Debate-Driven Multi-Agent LLMs for Phishing Email Detection

Nguyen, Ngoc Tuong Vy, Childress, Felix D, Yin, Yunting

arXiv.org Artificial Intelligence 

M ETHODS A. Multi-Agent Debate Framework We propose a multi-agent debate framework for phishing email detection, composed of three components: two debater agents, a pre-defined and scripted debate procedure, and a judge agent. The debater agents consist of two LLM-based instances, which may be instantiated from the same or different models.
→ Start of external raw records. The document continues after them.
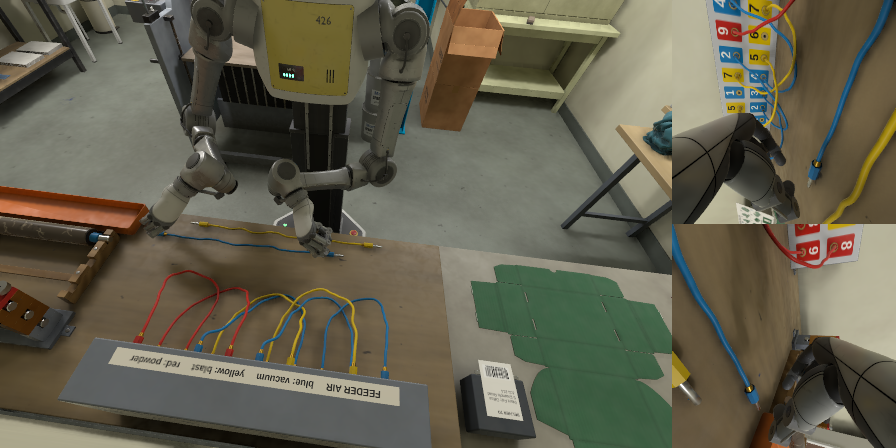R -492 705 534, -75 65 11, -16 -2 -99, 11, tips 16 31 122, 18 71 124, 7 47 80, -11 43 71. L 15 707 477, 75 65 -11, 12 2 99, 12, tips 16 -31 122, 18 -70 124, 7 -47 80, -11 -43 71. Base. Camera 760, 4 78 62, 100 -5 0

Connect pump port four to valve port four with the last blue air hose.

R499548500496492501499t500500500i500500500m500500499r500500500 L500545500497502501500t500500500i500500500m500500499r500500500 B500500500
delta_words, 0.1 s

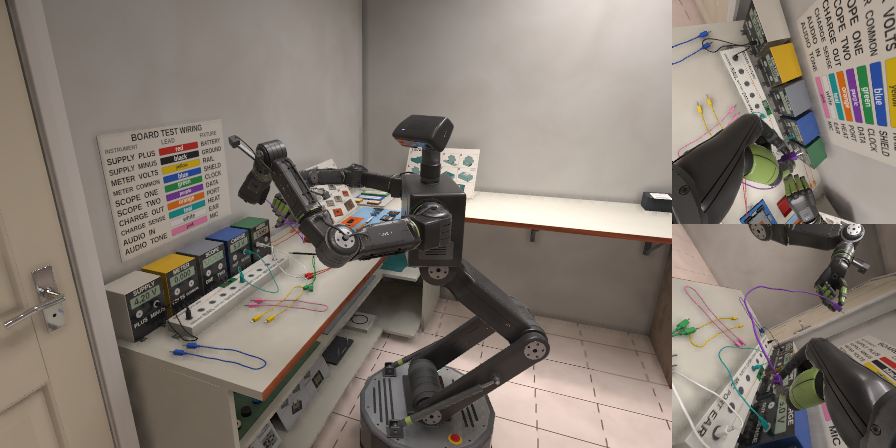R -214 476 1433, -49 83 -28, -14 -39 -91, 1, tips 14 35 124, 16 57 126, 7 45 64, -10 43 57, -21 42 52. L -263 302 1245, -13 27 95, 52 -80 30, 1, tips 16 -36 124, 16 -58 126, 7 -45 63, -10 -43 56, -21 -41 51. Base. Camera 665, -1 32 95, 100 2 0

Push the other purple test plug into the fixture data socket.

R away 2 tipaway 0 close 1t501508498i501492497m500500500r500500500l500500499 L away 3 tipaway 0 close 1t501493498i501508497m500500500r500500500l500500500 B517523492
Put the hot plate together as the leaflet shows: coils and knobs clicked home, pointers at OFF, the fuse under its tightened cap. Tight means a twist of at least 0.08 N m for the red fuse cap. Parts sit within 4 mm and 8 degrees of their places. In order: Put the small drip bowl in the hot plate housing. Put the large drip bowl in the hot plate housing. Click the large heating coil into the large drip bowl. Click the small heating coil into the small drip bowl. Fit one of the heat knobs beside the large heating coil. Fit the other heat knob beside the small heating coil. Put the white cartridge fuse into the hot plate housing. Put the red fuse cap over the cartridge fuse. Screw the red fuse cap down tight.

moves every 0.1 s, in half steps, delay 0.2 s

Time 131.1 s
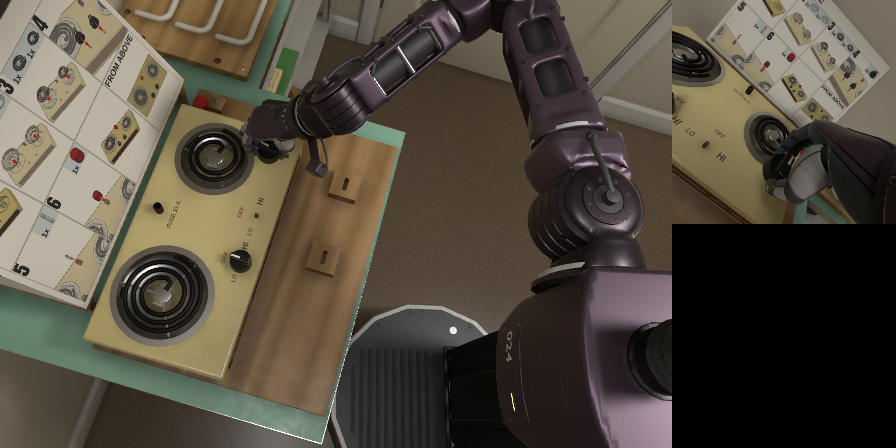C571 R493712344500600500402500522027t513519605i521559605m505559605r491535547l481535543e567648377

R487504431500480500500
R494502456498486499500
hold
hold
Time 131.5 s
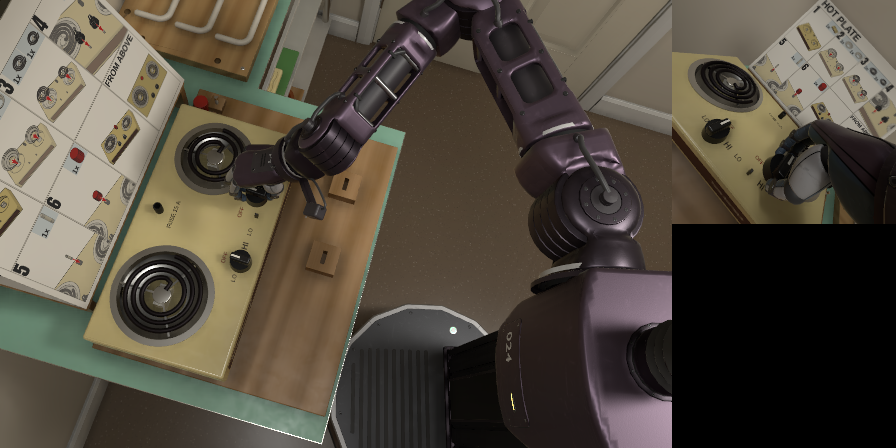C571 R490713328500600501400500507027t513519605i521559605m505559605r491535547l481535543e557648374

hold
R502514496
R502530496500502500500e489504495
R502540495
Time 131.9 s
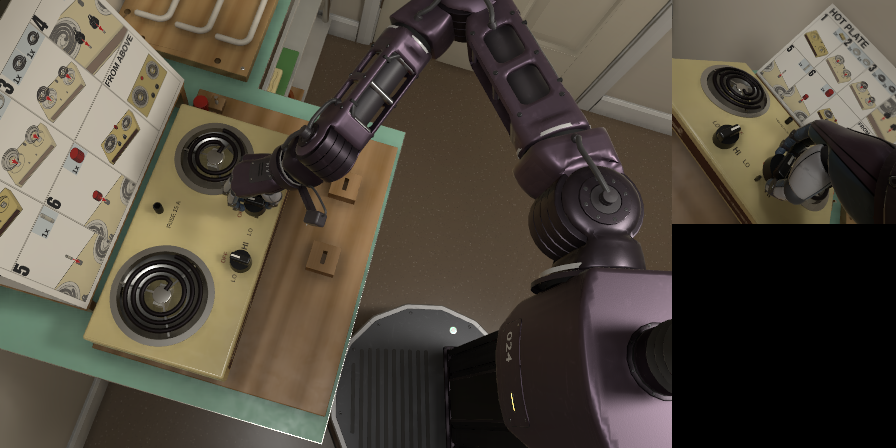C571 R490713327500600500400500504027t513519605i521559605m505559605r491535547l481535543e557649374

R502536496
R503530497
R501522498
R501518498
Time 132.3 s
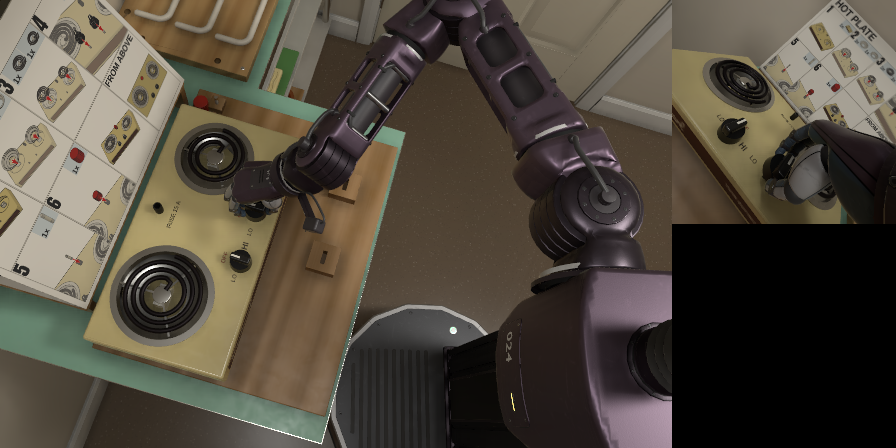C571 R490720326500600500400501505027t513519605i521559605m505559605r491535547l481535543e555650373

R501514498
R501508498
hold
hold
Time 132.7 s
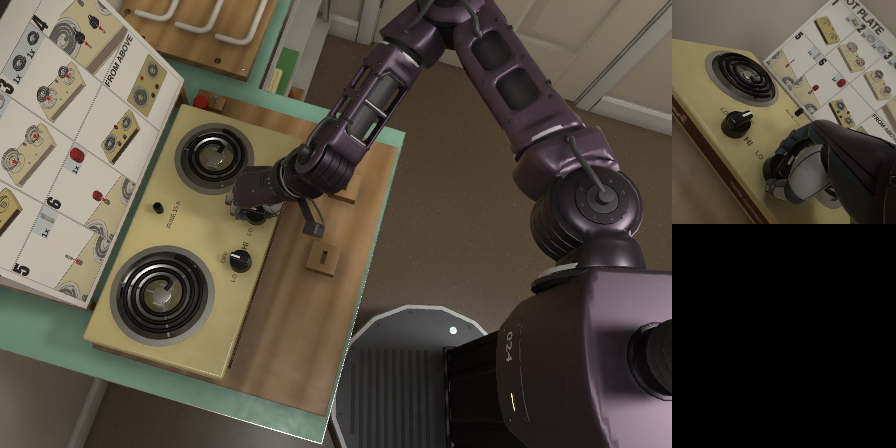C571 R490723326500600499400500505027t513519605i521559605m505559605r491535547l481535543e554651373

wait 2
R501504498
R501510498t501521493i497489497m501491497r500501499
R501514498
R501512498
The first agent is prompted to argue that the given email is a phishing attempt, while the second agent is prompted to respond to the first agent's output by countering those claims and arguing for the email's legitimacy. The two agents then engage in another round to make sure that the arguments are well-formulated while maintaining computational efficiency. The debate procedure is pre-defined and scripted to generate template prompts for each email in the dataset: 1) Round One: Carefully analyze the following email and argue why it is likely to be a phishing attempt (Agent 1) Carefully analyze the following email and argue why it is likely to be legitimate and not a phishing attempt (Agent 2) 2) Round Two: Given your opponent's rebuttal, reinforce your position that the following email is a phishing attempt (Agent 1) Given your opponent's rebuttal, reinforce your position that the following email is not a phishing attempt (Agent 2) Arguments made by the two agents are logged for subsequent judge evaluation.